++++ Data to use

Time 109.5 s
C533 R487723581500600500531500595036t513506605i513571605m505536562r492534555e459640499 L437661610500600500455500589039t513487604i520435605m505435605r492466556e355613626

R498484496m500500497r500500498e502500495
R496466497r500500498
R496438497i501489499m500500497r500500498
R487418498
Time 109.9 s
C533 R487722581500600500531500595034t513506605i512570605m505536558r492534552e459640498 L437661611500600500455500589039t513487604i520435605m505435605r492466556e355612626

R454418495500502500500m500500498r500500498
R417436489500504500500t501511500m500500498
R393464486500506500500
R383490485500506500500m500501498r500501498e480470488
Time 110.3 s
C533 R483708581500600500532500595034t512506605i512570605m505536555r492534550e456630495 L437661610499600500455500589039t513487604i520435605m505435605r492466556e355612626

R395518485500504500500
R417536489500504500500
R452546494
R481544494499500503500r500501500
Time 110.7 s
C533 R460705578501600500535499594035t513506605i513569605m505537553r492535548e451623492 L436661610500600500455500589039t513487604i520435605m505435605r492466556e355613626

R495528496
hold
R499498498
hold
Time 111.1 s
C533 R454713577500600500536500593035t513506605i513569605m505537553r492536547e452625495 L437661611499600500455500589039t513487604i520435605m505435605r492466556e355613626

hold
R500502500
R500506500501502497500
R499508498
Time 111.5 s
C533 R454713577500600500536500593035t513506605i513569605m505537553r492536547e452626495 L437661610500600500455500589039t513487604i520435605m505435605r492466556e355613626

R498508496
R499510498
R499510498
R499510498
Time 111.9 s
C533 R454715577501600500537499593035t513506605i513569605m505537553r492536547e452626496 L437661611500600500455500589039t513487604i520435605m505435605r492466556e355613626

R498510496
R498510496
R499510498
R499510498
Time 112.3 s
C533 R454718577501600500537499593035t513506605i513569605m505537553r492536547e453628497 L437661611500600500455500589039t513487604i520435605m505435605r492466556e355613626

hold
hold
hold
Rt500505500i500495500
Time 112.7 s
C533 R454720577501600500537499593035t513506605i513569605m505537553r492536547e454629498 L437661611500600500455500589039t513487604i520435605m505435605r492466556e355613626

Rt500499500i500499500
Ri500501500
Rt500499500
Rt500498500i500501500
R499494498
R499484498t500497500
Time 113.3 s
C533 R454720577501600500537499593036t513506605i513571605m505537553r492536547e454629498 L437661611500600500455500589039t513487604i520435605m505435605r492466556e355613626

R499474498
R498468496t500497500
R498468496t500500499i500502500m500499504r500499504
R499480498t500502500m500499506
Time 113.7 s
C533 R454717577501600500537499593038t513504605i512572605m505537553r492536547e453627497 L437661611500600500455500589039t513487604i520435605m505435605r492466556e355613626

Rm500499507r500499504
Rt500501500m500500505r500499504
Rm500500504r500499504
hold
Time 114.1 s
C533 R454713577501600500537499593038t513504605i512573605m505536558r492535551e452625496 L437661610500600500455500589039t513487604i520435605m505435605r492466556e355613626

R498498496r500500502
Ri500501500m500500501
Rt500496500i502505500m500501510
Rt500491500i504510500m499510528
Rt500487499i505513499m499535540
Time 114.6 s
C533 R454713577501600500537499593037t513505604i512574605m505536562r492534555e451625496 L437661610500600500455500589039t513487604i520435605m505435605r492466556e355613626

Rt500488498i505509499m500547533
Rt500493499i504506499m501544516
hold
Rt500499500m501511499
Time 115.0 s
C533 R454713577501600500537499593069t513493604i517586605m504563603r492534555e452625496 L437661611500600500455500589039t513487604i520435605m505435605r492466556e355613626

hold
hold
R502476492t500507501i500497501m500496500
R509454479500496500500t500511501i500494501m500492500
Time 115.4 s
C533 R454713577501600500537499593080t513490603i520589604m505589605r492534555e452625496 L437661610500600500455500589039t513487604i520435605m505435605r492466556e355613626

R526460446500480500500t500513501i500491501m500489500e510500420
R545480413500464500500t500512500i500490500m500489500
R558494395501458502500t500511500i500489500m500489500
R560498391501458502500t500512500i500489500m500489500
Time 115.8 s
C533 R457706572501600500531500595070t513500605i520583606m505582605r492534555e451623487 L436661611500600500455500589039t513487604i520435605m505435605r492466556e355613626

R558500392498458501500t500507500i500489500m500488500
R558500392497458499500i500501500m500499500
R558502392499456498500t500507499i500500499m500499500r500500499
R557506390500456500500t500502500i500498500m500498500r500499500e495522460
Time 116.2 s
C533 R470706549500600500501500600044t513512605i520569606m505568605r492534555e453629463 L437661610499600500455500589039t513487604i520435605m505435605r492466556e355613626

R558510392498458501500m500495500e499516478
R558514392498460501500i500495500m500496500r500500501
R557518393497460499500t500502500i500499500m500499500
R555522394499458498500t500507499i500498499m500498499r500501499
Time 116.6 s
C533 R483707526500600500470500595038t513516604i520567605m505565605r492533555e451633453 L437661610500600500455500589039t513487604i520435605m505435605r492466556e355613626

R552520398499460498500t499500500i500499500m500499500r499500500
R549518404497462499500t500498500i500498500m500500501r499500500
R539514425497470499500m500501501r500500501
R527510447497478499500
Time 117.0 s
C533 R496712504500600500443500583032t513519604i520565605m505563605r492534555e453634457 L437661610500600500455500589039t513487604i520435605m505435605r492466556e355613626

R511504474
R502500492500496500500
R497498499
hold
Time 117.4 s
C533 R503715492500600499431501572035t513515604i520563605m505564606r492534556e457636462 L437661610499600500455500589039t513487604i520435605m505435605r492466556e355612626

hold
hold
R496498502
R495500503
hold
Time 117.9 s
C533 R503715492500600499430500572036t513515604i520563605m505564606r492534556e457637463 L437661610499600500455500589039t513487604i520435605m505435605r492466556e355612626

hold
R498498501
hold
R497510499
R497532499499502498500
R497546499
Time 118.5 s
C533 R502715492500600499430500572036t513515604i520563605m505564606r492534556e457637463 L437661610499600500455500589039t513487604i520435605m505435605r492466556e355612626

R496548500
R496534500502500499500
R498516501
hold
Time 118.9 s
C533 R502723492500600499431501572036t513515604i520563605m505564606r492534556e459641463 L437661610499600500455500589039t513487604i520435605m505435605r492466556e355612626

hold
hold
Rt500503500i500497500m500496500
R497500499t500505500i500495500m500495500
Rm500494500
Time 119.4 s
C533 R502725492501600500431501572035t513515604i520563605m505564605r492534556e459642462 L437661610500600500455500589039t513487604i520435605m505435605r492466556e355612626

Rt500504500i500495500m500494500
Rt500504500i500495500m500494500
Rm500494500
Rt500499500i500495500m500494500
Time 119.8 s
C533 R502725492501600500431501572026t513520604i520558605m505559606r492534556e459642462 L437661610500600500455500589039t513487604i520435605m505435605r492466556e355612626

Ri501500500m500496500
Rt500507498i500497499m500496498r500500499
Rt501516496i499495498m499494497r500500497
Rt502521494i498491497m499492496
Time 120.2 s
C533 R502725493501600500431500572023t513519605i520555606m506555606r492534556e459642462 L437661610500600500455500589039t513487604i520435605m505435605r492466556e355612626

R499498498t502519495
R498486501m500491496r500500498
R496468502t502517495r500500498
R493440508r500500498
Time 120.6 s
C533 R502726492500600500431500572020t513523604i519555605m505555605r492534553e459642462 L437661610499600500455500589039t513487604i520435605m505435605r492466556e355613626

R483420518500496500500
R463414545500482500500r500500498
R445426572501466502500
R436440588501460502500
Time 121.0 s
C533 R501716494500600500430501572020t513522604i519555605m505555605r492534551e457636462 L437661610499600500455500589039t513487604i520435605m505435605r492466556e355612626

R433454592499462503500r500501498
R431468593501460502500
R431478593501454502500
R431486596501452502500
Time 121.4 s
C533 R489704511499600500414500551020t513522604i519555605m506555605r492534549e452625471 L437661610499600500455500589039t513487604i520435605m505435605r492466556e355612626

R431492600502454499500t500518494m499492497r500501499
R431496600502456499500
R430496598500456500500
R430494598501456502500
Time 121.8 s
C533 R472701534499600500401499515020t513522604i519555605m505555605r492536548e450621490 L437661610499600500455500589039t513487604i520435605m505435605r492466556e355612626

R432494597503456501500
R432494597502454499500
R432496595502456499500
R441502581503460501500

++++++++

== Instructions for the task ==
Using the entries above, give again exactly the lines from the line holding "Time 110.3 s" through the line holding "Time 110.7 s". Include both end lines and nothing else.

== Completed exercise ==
Time 110.3 s
C533 R483708581500600500532500595034t512506605i512570605m505536555r492534550e456630495 L437661610499600500455500589039t513487604i520435605m505435605r492466556e355612626

R395518485500504500500
R417536489500504500500
R452546494
R481544494499500503500r500501500
Time 110.7 s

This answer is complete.